Despite the slander, Thier nonetheless comes to suggest exactly what we on the left flank of DSA have already been doing. “We need to hold political allies accountable through open criticism and education, and at times withholding endorsement or even censure or expulsion.” Have we not been engaging in open criticism? Have we not been merely arguing for the withholding of endorsement, for censure and/or expulsion? Have we not been debating this, something that Thier is literally actively doing in writing this? She frames us as having jumped the gun, as having already expelled Bowman without having any membership engagement (while glossing over the fact that expulsions can be appealed within the constitutional framework of DSA), and acts as though we are ‘canceling’ a serious comrade (who is, in the same breath, loosely affiliated with us) over a minor disagreement, while somehow censoring DSA’s right in this expedited crusade against him.

The problem with Thier’s position is that she wants it both ways. She cannot be against debate but she wants the debate on her own terms. Democratic norms’ or ‘democratic procedure’ have been used in the left for too long to silence internal critiques- especially in “democratic centralist” organizations such as the defunct International Socialist Organization, which Thier used to belong to. This playbook is also the normal procedure of the right wing of established parties: after slandering their relatively powerless opponents, they walk back and retreat while saying that they stand for debate. Sure, but what sort of debate? The form debate takes is given by the power imbalance of the DSA rank and file, which is upset and does not have access to media with a wide platform (such as Jacobin like Thier has). They are only left with the power of the local letter and the “Twitter war”, which Thier actively derides. In older sect forms, debate could be controlled, and comrades could be disciplined. But DSA’s horizontalism means that leadership figures cannot rely on rigid norms to punish rank and file comrades and debate is unbridled.

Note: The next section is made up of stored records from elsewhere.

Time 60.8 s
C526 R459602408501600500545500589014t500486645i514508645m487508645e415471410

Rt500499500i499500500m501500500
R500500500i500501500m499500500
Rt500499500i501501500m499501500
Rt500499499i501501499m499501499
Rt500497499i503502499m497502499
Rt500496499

It is not the best format, but it is the only one rank and file comrades without institutional connections have to make clear – to ourselves, to our opponents, and to those political opportunists who seek to waste our time, resources, and energy in getting them elected and then completely disregarding our platform- that we are not going to sell ourselves short for the prospect of some tepid reforms we may get eventually from the very people who apparently don’t even take their relationship to the socialist movement seriously at all.